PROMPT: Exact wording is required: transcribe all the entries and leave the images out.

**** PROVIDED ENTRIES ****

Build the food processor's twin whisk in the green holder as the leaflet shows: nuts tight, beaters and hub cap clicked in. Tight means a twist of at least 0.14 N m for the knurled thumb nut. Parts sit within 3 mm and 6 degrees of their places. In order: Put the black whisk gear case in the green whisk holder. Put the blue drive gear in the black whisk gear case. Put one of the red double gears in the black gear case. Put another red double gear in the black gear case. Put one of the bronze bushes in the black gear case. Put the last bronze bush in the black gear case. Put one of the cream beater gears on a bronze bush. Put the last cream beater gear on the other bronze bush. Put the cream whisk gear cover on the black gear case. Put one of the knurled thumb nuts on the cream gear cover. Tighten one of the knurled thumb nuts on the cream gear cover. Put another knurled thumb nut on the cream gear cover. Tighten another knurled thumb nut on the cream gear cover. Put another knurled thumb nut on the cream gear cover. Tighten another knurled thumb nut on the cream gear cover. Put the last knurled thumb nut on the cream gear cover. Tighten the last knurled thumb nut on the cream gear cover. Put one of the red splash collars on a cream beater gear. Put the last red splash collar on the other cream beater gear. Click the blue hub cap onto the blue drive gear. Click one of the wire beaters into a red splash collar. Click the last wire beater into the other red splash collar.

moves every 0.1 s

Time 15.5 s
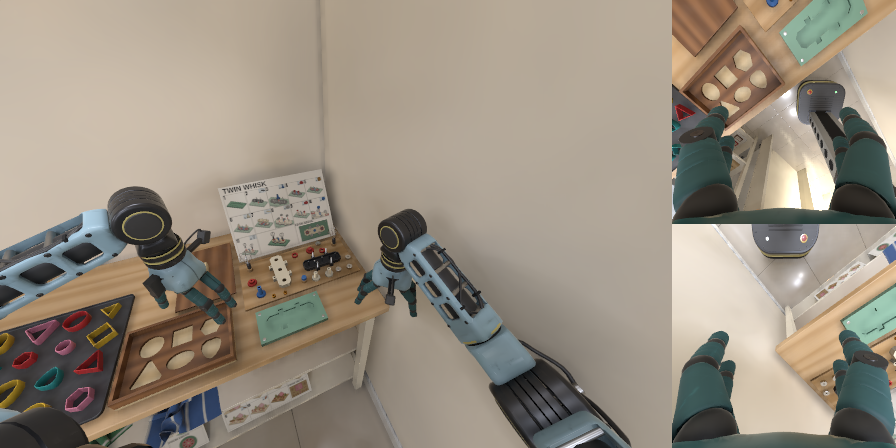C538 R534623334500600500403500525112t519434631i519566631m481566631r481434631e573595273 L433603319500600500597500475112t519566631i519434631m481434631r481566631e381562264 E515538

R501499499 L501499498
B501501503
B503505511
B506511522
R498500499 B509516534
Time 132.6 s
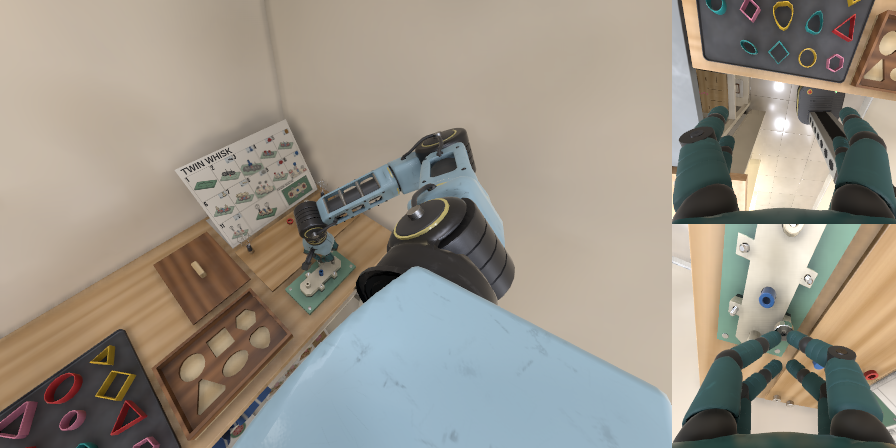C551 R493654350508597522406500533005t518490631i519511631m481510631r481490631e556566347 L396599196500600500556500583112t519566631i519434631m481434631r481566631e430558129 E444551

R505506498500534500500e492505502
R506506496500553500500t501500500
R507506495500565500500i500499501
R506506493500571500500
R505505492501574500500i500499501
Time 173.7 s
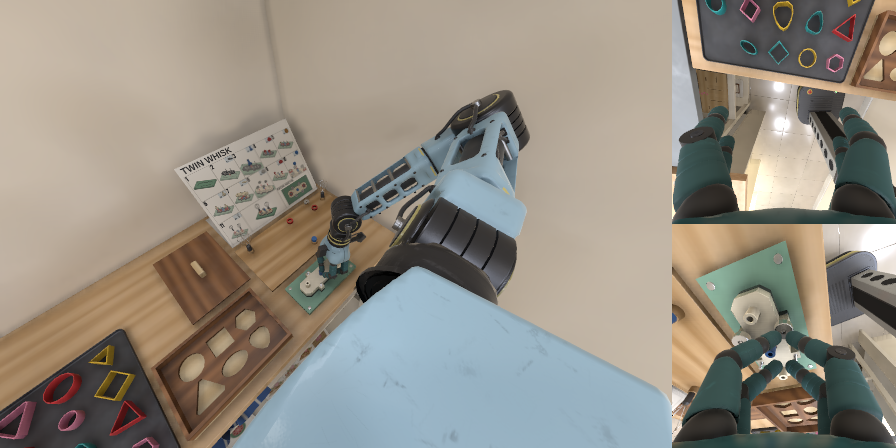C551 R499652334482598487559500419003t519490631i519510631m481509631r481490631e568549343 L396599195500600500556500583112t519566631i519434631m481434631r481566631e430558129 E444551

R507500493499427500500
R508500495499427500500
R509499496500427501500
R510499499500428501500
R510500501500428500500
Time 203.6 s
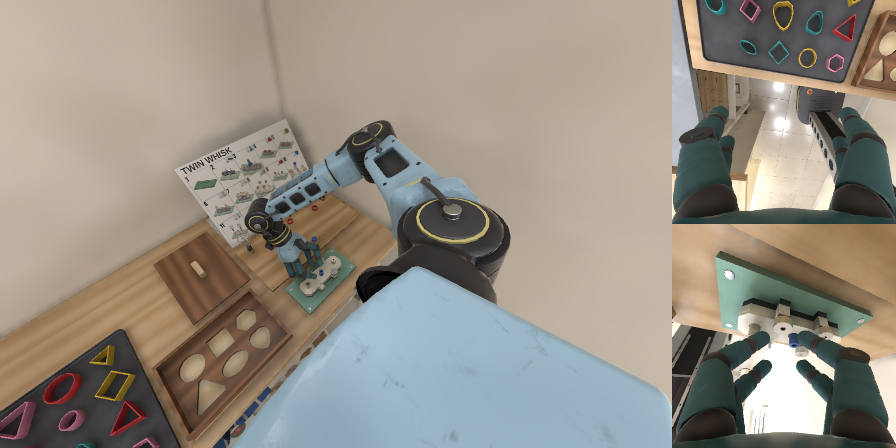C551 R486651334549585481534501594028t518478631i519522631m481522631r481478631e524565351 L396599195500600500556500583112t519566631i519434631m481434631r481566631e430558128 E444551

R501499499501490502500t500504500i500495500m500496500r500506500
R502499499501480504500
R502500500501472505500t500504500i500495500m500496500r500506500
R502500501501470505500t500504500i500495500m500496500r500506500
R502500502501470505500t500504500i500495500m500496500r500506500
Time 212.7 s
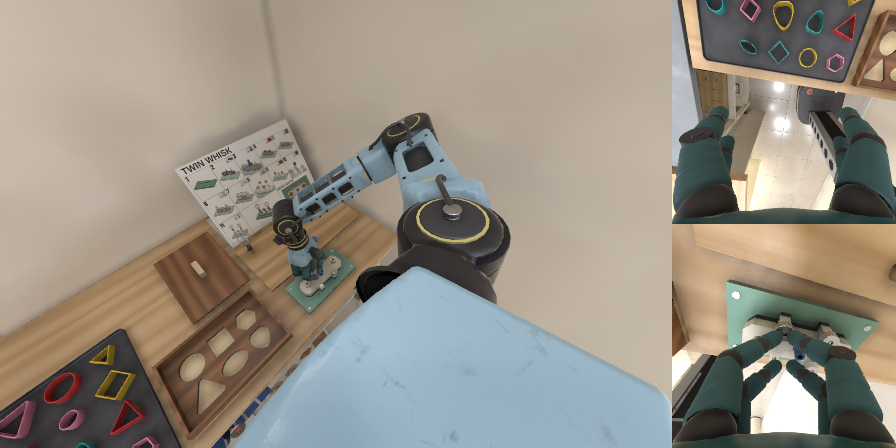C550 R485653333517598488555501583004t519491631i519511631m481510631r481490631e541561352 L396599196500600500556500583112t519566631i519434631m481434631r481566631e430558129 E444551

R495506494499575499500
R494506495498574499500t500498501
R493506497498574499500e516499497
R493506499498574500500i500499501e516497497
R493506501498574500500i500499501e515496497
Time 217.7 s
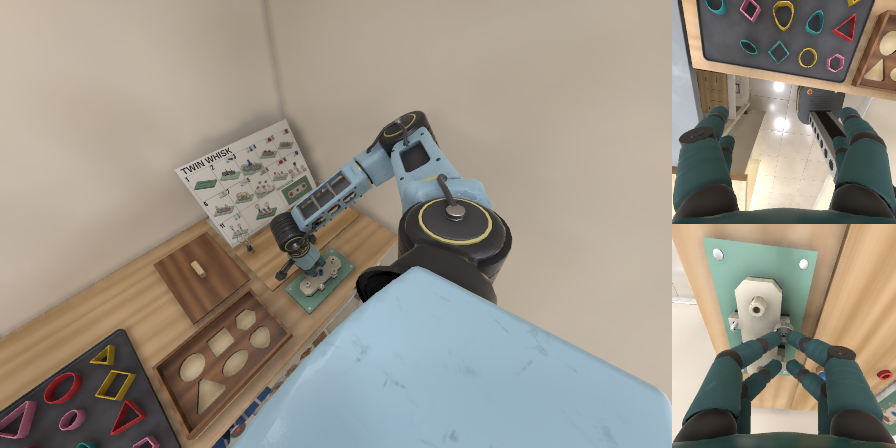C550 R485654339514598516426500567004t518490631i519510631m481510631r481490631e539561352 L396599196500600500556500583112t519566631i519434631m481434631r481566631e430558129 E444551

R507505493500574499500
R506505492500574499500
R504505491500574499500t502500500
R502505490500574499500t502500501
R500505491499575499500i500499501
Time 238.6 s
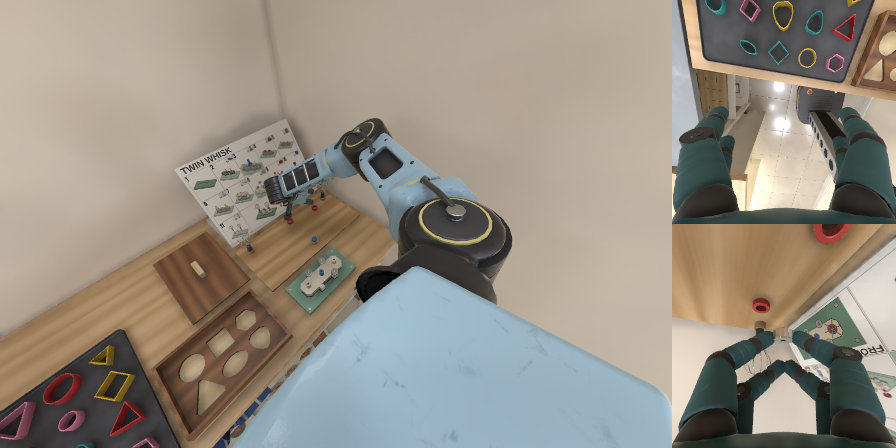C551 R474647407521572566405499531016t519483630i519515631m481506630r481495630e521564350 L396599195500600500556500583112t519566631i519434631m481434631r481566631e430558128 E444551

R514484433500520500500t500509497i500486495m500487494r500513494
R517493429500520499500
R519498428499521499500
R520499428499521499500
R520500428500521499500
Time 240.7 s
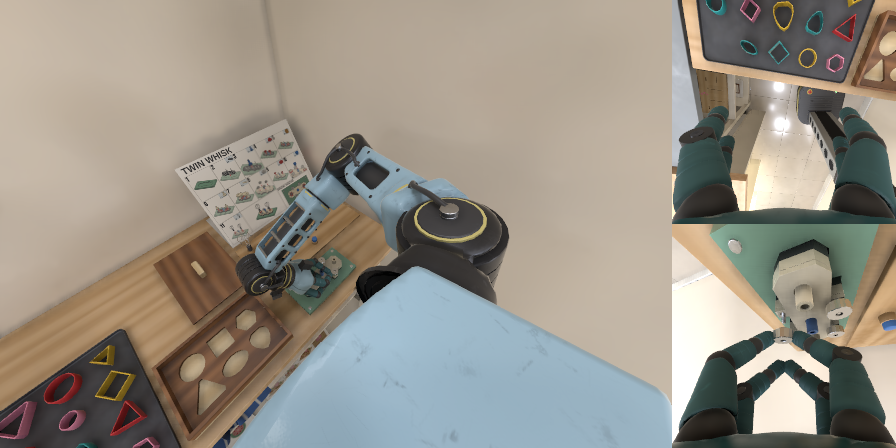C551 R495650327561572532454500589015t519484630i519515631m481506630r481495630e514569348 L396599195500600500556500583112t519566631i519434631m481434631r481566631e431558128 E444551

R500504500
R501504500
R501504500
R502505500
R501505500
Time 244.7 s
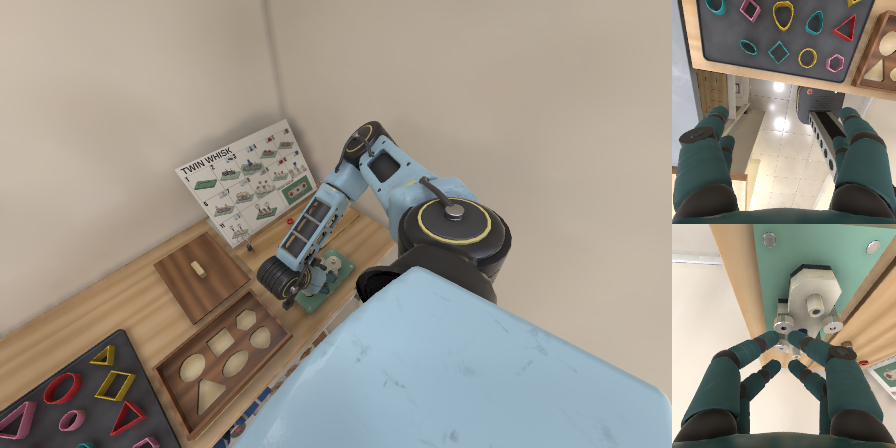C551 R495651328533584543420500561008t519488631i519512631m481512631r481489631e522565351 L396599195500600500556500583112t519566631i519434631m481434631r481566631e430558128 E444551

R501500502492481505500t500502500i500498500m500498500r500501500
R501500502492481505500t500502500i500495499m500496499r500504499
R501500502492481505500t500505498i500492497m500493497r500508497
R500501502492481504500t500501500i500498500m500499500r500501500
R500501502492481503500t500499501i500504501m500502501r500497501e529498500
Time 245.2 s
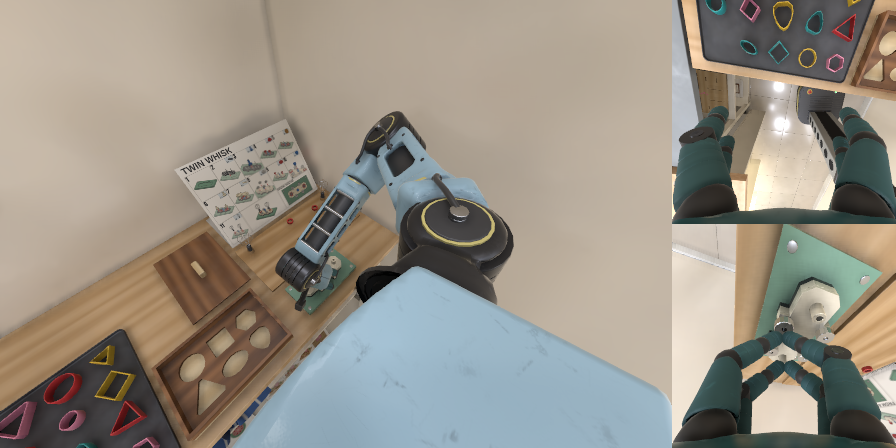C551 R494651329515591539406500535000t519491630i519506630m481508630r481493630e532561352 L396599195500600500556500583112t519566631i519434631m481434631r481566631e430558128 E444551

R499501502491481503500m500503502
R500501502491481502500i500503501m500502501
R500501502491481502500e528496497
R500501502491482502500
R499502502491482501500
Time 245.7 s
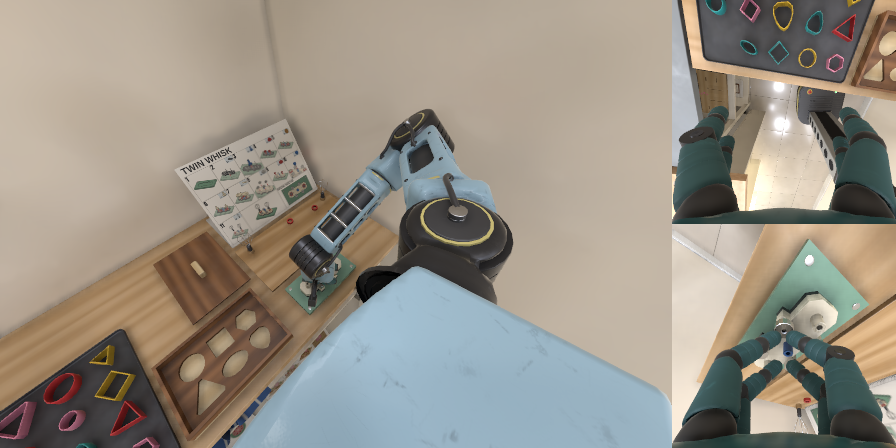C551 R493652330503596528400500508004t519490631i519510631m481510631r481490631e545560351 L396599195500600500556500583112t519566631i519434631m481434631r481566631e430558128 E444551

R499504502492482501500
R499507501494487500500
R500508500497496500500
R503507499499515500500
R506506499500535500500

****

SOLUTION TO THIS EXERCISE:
Build the food processor's twin whisk in the green holder as the leaflet shows: nuts tight, beaters and hub cap clicked in. Tight means a twist of at least 0.14 N m for the knurled thumb nut. Parts sit within 3 mm and 6 degrees of their places. In order: Put the black whisk gear case in the green whisk holder. Put the blue drive gear in the black whisk gear case. Put one of the red double gears in the black gear case. Put another red double gear in the black gear case. Put one of the bronze bushes in the black gear case. Put the last bronze bush in the black gear case. Put one of the cream beater gears on a bronze bush. Put the last cream beater gear on the other bronze bush. Put the cream whisk gear cover on the black gear case. Put one of the knurled thumb nuts on the cream gear cover. Tighten one of the knurled thumb nuts on the cream gear cover. Put another knurled thumb nut on the cream gear cover. Tighten another knurled thumb nut on the cream gear cover. Put another knurled thumb nut on the cream gear cover. Tighten another knurled thumb nut on the cream gear cover. Put the last knurled thumb nut on the cream gear cover. Tighten the last knurled thumb nut on the cream gear cover. Put one of the red splash collars on a cream beater gear. Put the last red splash collar on the other cream beater gear. Click the blue hub cap onto the blue drive gear. Click one of the wire beaters into a red splash collar. Click the last wire beater into the other red splash collar.

moves every 0.1 s

Time 15.5 s
C538 R534623334500600500403500525112t519434631i519566631m481566631r481434631e573595273 L433603319500600500597500475112t519566631i519434631m481434631r481566631e381562264 E515538

R501499499 L501499498
B501501503
B503505511
B506511522
R498500499 B509516534
Time 132.6 s
C551 R493654350508597522406500533005t518490631i519511631m481510631r481490631e556566347 L396599196500600500556500583112t519566631i519434631m481434631r481566631e430558129 E444551

R505506498500534500500e492505502
R506506496500553500500t501500500
R507506495500565500500i500499501
R506506493500571500500
R505505492501574500500i500499501
Time 173.7 s
C551 R499652334482598487559500419003t519490631i519510631m481509631r481490631e568549343 L396599195500600500556500583112t519566631i519434631m481434631r481566631e430558129 E444551

R507500493499427500500
R508500495499427500500
R509499496500427501500
R510499499500428501500
R510500501500428500500
Time 203.6 s
C551 R486651334549585481534501594028t518478631i519522631m481522631r481478631e524565351 L396599195500600500556500583112t519566631i519434631m481434631r481566631e430558128 E444551

R501499499501490502500t500504500i500495500m500496500r500506500
R502499499501480504500
R502500500501472505500t500504500i500495500m500496500r500506500
R502500501501470505500t500504500i500495500m500496500r500506500
R502500502501470505500t500504500i500495500m500496500r500506500
Time 212.7 s
C550 R485653333517598488555501583004t519491631i519511631m481510631r481490631e541561352 L396599196500600500556500583112t519566631i519434631m481434631r481566631e430558129 E444551

R495506494499575499500
R494506495498574499500t500498501
R493506497498574499500e516499497
R493506499498574500500i500499501e516497497
R493506501498574500500i500499501e515496497
Time 217.7 s
C550 R485654339514598516426500567004t518490631i519510631m481510631r481490631e539561352 L396599196500600500556500583112t519566631i519434631m481434631r481566631e430558129 E444551

R507505493500574499500
R506505492500574499500
R504505491500574499500t502500500
R502505490500574499500t502500501
R500505491499575499500i500499501
Time 238.6 s
C551 R474647407521572566405499531016t519483630i519515631m481506630r481495630e521564350 L396599195500600500556500583112t519566631i519434631m481434631r481566631e430558128 E444551

R514484433500520500500t500509497i500486495m500487494r500513494
R517493429500520499500
R519498428499521499500
R520499428499521499500
R520500428500521499500
Time 240.7 s
C551 R495650327561572532454500589015t519484630i519515631m481506630r481495630e514569348 L396599195500600500556500583112t519566631i519434631m481434631r481566631e431558128 E444551

R500504500
R501504500
R501504500
R502505500
R501505500
Time 244.7 s
C551 R495651328533584543420500561008t519488631i519512631m481512631r481489631e522565351 L396599195500600500556500583112t519566631i519434631m481434631r481566631e430558128 E444551

R501500502492481505500t500502500i500498500m500498500r500501500
R501500502492481505500t500502500i500495499m500496499r500504499
R501500502492481505500t500505498i500492497m500493497r500508497
R500501502492481504500t500501500i500498500m500499500r500501500
R500501502492481503500t500499501i500504501m500502501r500497501e529498500
Time 245.2 s
C551 R494651329515591539406500535000t519491630i519506630m481508630r481493630e532561352 L396599195500600500556500583112t519566631i519434631m481434631r481566631e430558128 E444551

R499501502491481503500m500503502
R500501502491481502500i500503501m500502501
R500501502491481502500e528496497
R500501502491482502500
R499502502491482501500
Time 245.7 s
C551 R493652330503596528400500508004t519490631i519510631m481510631r481490631e545560351 L396599195500600500556500583112t519566631i519434631m481434631r481566631e430558128 E444551

R499504502492482501500
R499507501494487500500
R500508500497496500500
R503507499499515500500
R506506499500535500500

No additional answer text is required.